出向
Q. 今日、関連会社や企業グループの間では、出向が頻繁に実施されています。当社の就業規則でも、「会社は、業務上必要があるときは、出向を命ずることがある」と定めています。このように就業規則に包括的な出向命令権を規定することによって、これが労働契約の内容となり、あたかも配転と同じように従業員に命令することができるのでしょうか。 |
A. 出向は、配置転換と異なり、企業間の人事異動であり、労務の提供先が異なります。したがって、原則として従業員の同意が必要です。民法625条1項は、使用者は、労働者の承諾がなければ、使用者としての権利を第三者に譲渡することはできないと定めています。ただし、出向制度の普及により、同意の内容や要件が変容していることも事実です。 |
◆出向の意義
出向とは、雇用先企業の命令を受けて、他企業で業務に従事すること。いわば企業外への人事異動であり、この点で、同一企業内の人事異動である配転や転勤と異なっています。
また出向は、出向元との労働契約を維持したまま出向先で労務を提供するものであり(在籍出向)、出向元と労働契約を解消して出向先と労働契約を締結する転籍(移籍出向)とも異なります。
つまり、雇用管理の一環をなす人事異動は、大きく分けて、企業内人事異動(配転、転勤)と、企業外人事異動(出向、転籍)に分けることができるのです。
今日、出向は関連会社への経営・技術指導や従業員の人材育成、あるいは雇用調整などを目的として、とりわけ大企業では日常的に行われています。
◆出向命令の要件と限界
かつての判例は、従業員の個別的同意なしに出向を命ずることはできないと考えていました。なぜなら、出向は労務提供の相手方が変更され、従業員にとって労働条件の不利益を生ずる可能性があるからです。使用者の地位の移転について労働者の承諾を必要とする民法の古典的契約理論(625条)もその根拠とされました。
しかし、その後、出向が増加するとともに、就業規則や出向規程が整備され、従業員の不利益を防止する措置が実施されて、従業員にも容認されるという経緯をたどります。
こうして、今日の判例は、就業規則や労働協約、出向規程に出向命令権の包括的規定があるか、または採用に際して関連会社等への出向を命じることがある旨の明確な説明と同意があれば、出向命令権を認めています。

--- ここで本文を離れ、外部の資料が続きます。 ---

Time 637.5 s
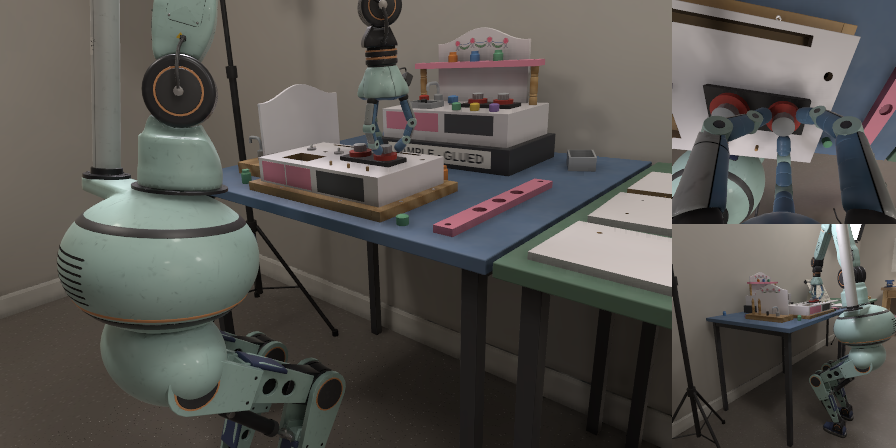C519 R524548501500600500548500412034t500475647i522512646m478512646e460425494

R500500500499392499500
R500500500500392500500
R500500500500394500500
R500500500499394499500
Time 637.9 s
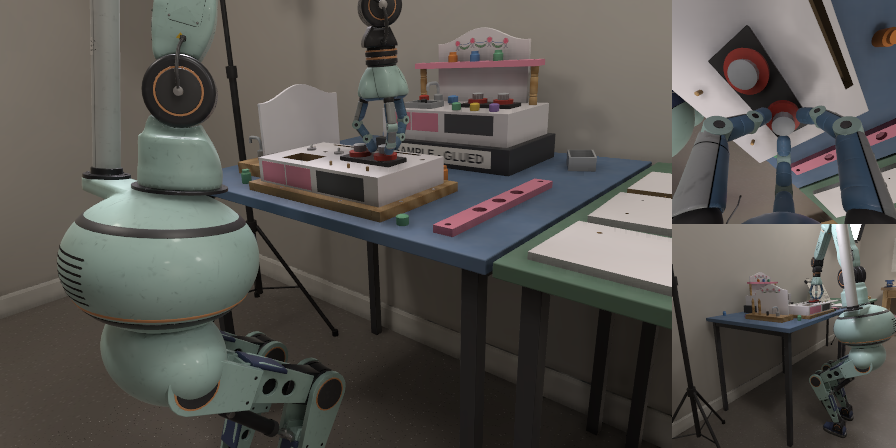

ただし、配転命令の場合と同様に、出向命令が権利の濫用とならないことが必要です(労働契約法14条)。つまり、当該出向の業務上の必要性と従業員の被る不利益とが比較衝量されることになるのです。
◆出向中の労働関係
出向元と出向先の間では、出向期間、賃金の支払い、社会保険の取扱い等について出向協定が締結されます。出向従業員は、出向元・出向先双方と二重の契約関係にあるのです。
賃金の支払いについては、出向元が賃金を支払い続け、出向先が自己の負担すべき賃金額を出向元へ分担金として支払う方法と、出向先が支払い、出向元が自己の基準により差額を補填する方法があります。前者の場合には、通常、社会保険(健康保険、厚生年金保険)や雇用保険は出向元で継続しますが、労災保険は出向先で適用させます。
出向元と出向従業員には、基本的労働契約関係が存続しています。したがって、出向元は、解雇権、懲戒解雇権、復帰命令権などを保持します。
一方、出向先と出向労働者間では、労務の提供関係が生じ、出向先による指揮命令や服務規律を受けることになります。